4
СКАЗ О БАРАНЕ
Оборонительные укрепления всегда располагаются на высотах — это, кажется, неукоснительное правило военного искусства, если только у искусства есть правила, а военные действия можно отнести к миру искусств.
Так или иначе, но нейтральная полоса начиналась в полукилометре под нами. Склон горы был скалист, окутан колючей проволокой и заминирован. Между подножьем горы и нейтральной полосой, на узком языке земли, стояло несколько домиков местных жителей. То были хуторяне, а, может, они просто поселились на отдаленной окраине деревеньки. К северу от обитаемого языка торчало еще с пяток домов, и около одного из них даже стоял красный грузовик — но там никто не жил, жить там было запрещено. Там была нейтральная полоса, нашпигованная минами и простреливаемая с обеих сторон, с нашей и с сирийской. Забрести туда могло разве что животное или безумец.
Противопехотная мина, напоминающая чем-то детскую игрушку, и противотанковая, похожая на большую кастрюлю со смертью — это, в сущности, ловушки: наступил — и попался, который кусался. В седые времена наши уважаемые предки тоже устраивали ловушки: рыли ямы, в дно ям вгоняли заостренные колья. Сверху сооружение маскировалось ветвями. Иногда — в зависимости от стратегического замысла — на маскировочные ветви помещалась привада. Славная ловитва: наступил — и попался, который кусался.

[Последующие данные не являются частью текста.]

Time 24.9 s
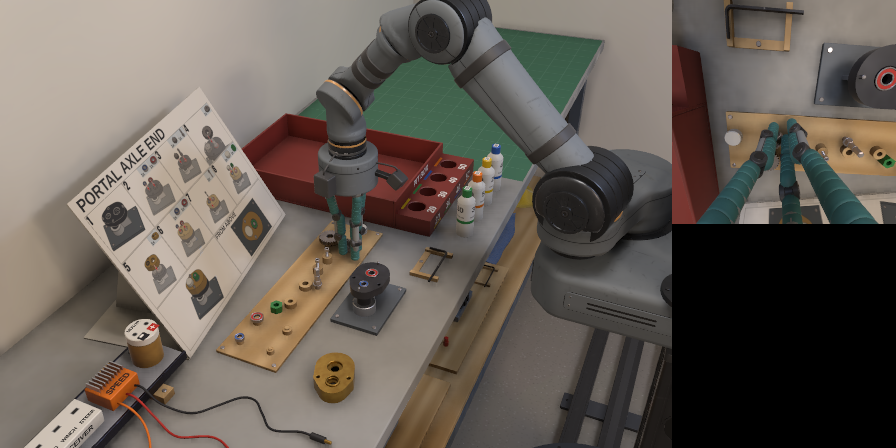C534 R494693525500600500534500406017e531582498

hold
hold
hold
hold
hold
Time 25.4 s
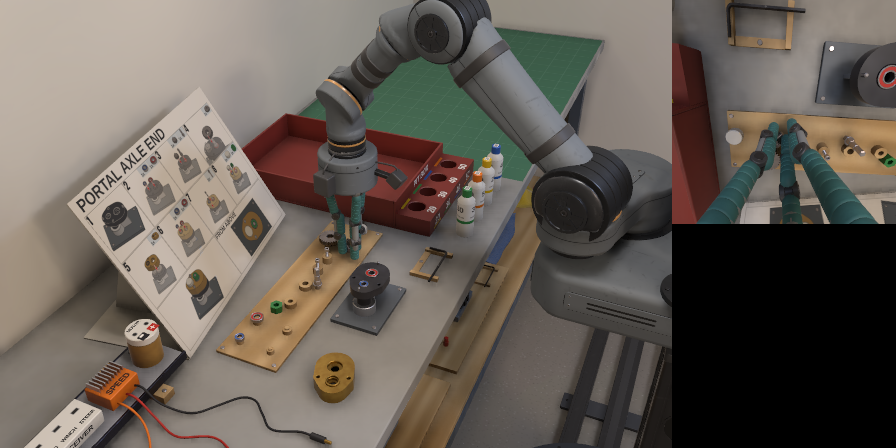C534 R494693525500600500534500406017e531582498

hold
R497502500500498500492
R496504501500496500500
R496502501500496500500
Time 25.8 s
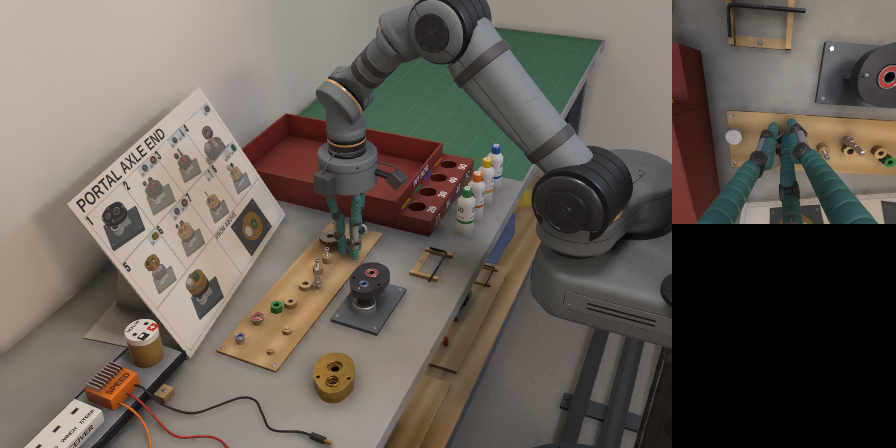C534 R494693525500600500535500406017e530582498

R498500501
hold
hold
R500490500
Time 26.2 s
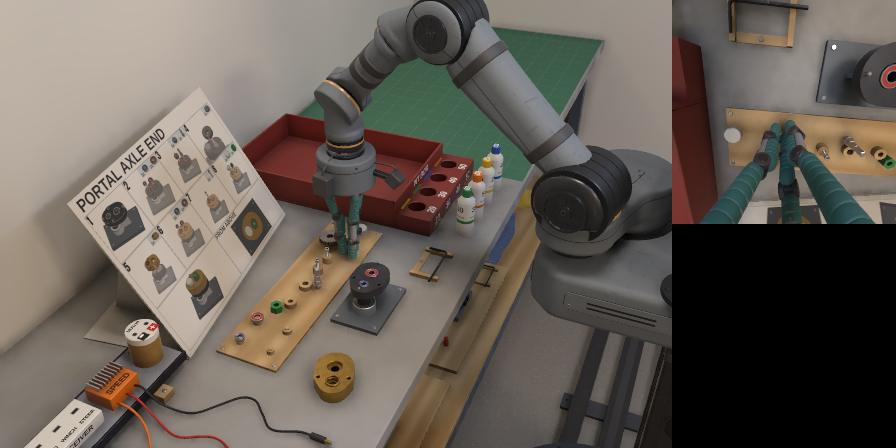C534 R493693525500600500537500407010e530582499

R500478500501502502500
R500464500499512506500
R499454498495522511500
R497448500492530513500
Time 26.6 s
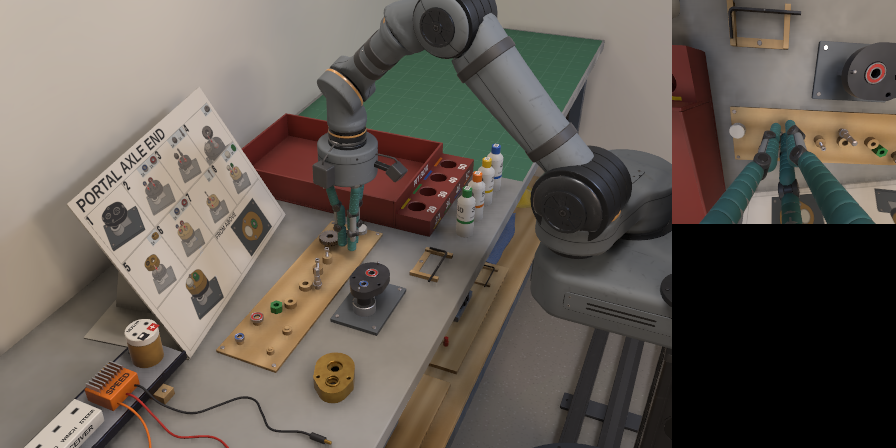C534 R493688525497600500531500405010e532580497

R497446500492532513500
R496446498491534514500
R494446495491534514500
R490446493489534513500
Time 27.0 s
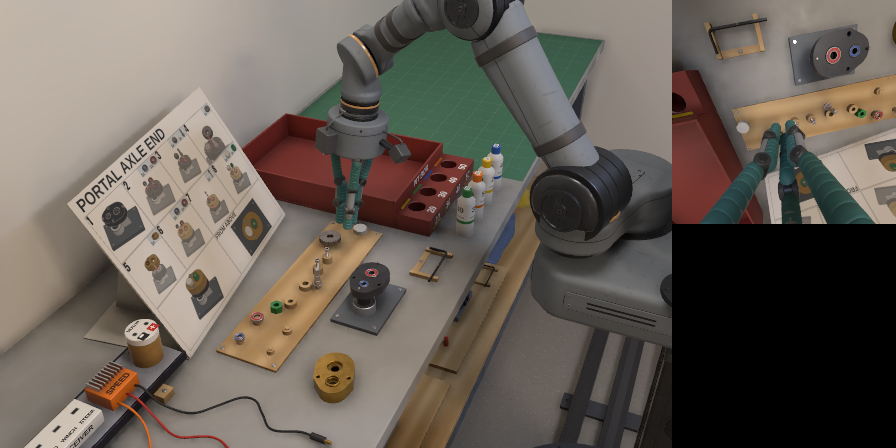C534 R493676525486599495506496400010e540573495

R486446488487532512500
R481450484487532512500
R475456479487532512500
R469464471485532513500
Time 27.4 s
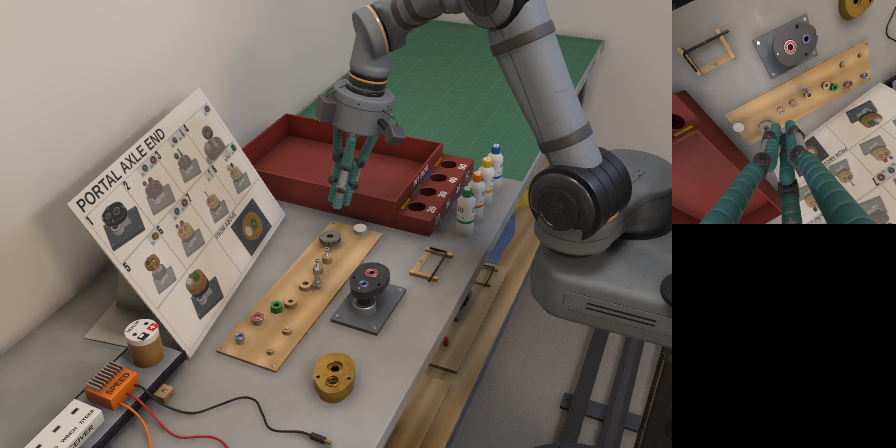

И вот урчит в горшках свежая убоинка, и плечистый начальник дарит своей девушке очередную тигровую шкуру… Прошло время ловитв, да и время битв тоже прошло-проехало; наступила эпоха запрограммированного взаимоуничтожения. Простодырые предки со своими ямами, шкурами и плясками! Нынче замаскированная мина, присыпанная песочком и камушками, а то и прикрытая веточками, нацелена не на дичь, а на охотника. Охотник, таким образом, стал дичью, которую ни съесть невозможно, ни пустить на шкуру. И чем мина для какого-нибудь наступившего на нее Рабиновича лучше, чем атомная бомба?
Нейтральная полоса нашпигована минами, как баранина чесноком.
Выселки под нами, на берегу нейтральной полосы, обитаемы: бегают и гомонят дети, покуривают взрослые. С наблюдательного пункта, в большой турельный бинокль видно, как какой-то Абдулка или Мухаметка сосет палец, лежа в своей люльке в углу двора, в теньке.
— Гостей ждут, — отрываясь от окуляров, говорит Нир, наблюдатель. — Барана сейчас будут резать… Бедный народ, чтоб я был здоров: сидеть на минах и звать гостей!
В бинокль мне виден ливанец, сидящий на корточках. Перед ливанцем лежит на земле баран, ливанец связывает ему бечевкой ножки, одну оставляя свободной. Ливанец сидит ко мне спиной, и мне кажется, что это мой друг Кадам, барсолов из памирского кишлака Золотая Могила. Но если это Кадам, и он собирается зарезать барана в честь моего приезда к нему в Золотую Могилу, то я, выходит дело, должен находиться рядом с ним, держа в руках эмалированную мисочку для стока бараньей крови — а не подглядывать за ним в турельный бинокль с наблюдательного пункта крепостицы Суматра.
— Барана даже зарезать не могут, — ворчливо замечает Нир. — Нож тупой… — Он, Нир, может, состоит членом Общества по защите животных, а, может, просто не любит арабов. В конце концов, арабы нас тоже не любят. Никто нас почему-то не любит.
— Ты, что, пробовал его, что ли, нож? — не отрываясь от бинокля, говорю я. — Не бойся, они не дурей нас. Сейчас мисочку под горло подставят, зарежут, спустят кровь, а потом за свободную ножку подвесят на рогатку, вон она торчит, рогатка.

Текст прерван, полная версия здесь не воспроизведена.